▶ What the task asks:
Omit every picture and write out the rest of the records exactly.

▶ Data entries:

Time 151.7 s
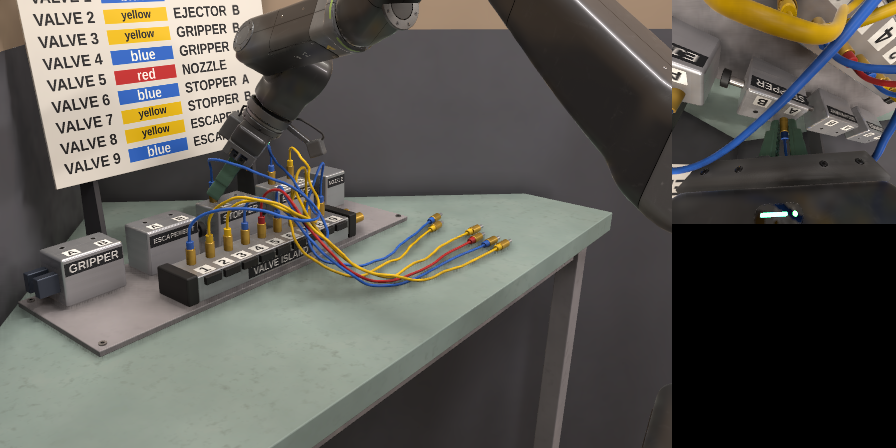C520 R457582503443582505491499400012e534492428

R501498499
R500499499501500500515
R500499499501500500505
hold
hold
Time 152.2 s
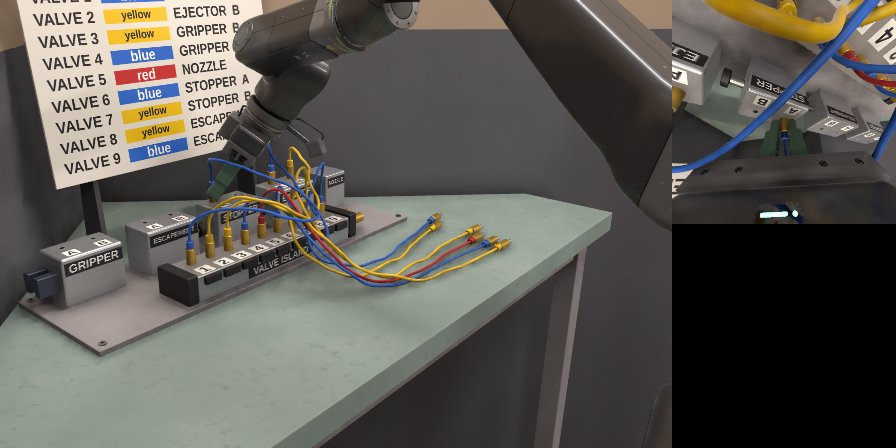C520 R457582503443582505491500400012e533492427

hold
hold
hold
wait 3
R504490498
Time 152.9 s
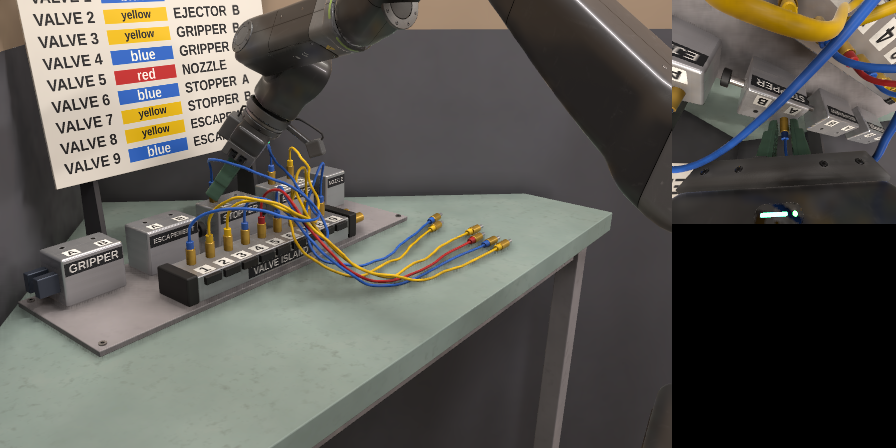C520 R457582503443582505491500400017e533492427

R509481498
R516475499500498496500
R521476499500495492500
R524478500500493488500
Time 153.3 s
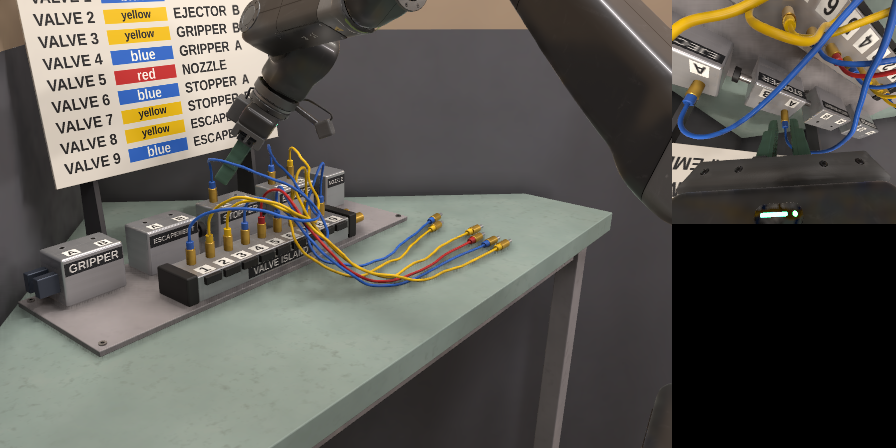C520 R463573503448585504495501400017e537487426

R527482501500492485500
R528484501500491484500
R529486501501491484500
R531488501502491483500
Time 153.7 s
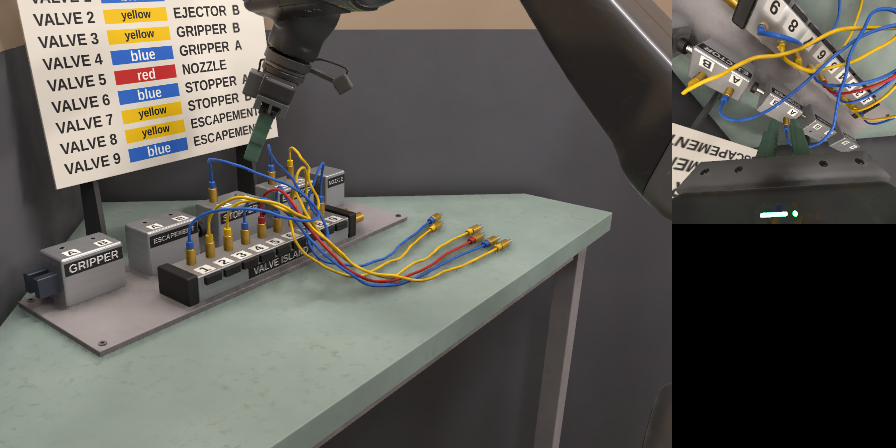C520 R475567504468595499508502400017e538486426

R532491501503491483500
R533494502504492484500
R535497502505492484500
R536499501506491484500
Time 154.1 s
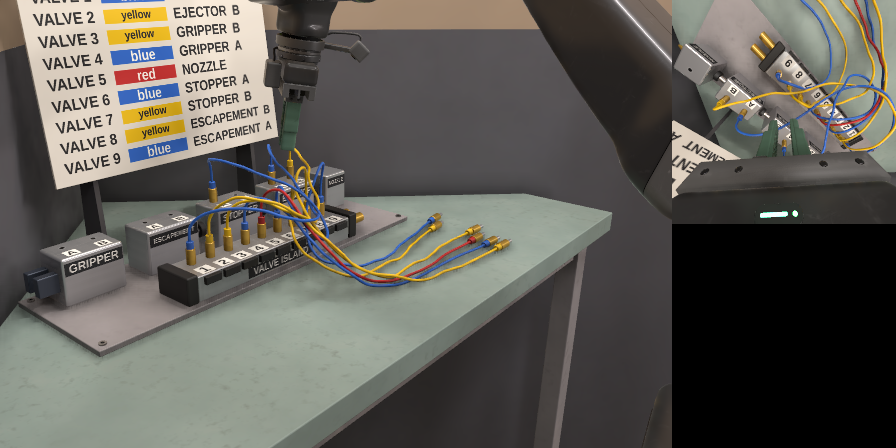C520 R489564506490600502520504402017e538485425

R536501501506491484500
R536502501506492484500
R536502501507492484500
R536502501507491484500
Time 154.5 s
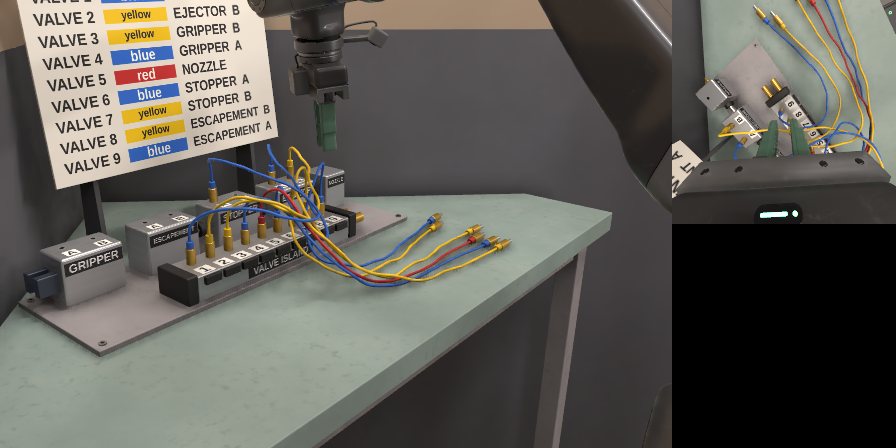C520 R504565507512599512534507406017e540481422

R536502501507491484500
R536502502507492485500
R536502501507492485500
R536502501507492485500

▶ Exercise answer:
Time 151.7 s
C520 R457582503443582505491499400012e534492428

R501498499
R500499499501500500515
R500499499501500500505
hold
hold
Time 152.2 s
C520 R457582503443582505491500400012e533492427

hold
hold
hold
wait 3
R504490498
Time 152.9 s
C520 R457582503443582505491500400017e533492427

R509481498
R516475499500498496500
R521476499500495492500
R524478500500493488500
Time 153.3 s
C520 R463573503448585504495501400017e537487426

R527482501500492485500
R528484501500491484500
R529486501501491484500
R531488501502491483500
Time 153.7 s
C520 R475567504468595499508502400017e538486426

R532491501503491483500
R533494502504492484500
R535497502505492484500
R536499501506491484500
Time 154.1 s
C520 R489564506490600502520504402017e538485425

R536501501506491484500
R536502501506492484500
R536502501507492484500
R536502501507491484500
Time 154.5 s
C520 R504565507512599512534507406017e540481422

R536502501507491484500
R536502502507492485500
R536502501507492485500
R536502501507492485500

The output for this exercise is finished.